It's always fun to have another Gideon Oliver novel to read, and this one is no exception. While it's not a great book, it's a good book: a fun read, with the snappy dialogue one expects from Elkins. I personally like the Gideon Oliver series better than Elkins' other series.
Since much of the plot has been discussed in other reviews, I'll just point out a few things I particularly liked about this volume:
*the details of the family ranching business in Hawaii - including the reference to using Japanese quarter horses. (I'll let you discover that breed :D)
*the resemblance of the family of Swedish sailors-turned-ranchers to the "Norwegian bachelor farmers" that Garrison Keillor talks about on his radio show
*the running jokes about the terrible coffee one gets in police stations
One of the things that people look for, in mystery series, is whether there is continuity in the background lives of the characters.
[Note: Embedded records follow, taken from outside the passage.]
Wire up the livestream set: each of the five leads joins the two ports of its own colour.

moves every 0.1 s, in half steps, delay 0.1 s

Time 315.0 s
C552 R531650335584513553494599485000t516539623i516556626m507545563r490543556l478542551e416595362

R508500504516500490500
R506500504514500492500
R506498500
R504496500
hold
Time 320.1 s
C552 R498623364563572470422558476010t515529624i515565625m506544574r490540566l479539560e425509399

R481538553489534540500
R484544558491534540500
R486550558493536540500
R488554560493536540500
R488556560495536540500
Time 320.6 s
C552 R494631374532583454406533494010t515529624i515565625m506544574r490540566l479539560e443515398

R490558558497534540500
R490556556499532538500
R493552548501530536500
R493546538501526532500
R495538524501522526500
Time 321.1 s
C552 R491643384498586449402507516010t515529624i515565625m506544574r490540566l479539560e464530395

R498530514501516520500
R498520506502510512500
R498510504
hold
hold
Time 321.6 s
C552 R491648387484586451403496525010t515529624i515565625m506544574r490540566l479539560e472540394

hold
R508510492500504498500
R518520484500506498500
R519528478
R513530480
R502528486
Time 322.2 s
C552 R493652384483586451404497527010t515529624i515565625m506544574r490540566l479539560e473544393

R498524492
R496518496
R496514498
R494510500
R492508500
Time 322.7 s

This is one of the series where there is such continuity; however, it's not real-time. Our protagonist and his family and friends have aged about a decade, in the nearly 25 years that the series has been running. This is a reasonable pace, that allows us to follow their lives. Even though this is a series, though, this particular book could be read and enjoyed without having read other books in the series - there are no points here where a reader would be bewildered because they didn't have some background knowledge. It's more fun, though, if you do read the whole series, so you can get more enjoyment out of the exchanges between Oliver and Lau, and you know more about Oliver's wife, and so on. So go ahead and get this one and read it, but get a couple of the older books, too - I promise you'll enjoy them. Probably "Old Bones" and "Twenty Blue Devils" would be the two that would provide you with the most background for the buck, especially since "Twenty" takes place in Tahiti, thus giving the reader some additional background for the South Pacific setting of "Where There's a Will."
Family reading alert: this is a great series for kids who are reading at adult levels but don't need to be exposed to too much in the way of adult themes - there's no explicit sex, very little that anyone would consider bad language, and no excessive gore or violence. I was reading books from the grown-up area of the library by the time I was 12 (which was considerably before this series started) so I know it can be difficult for the parents of gifted kids to find stuff that is safe yet not childishly boring. Elkins' books fit the bill.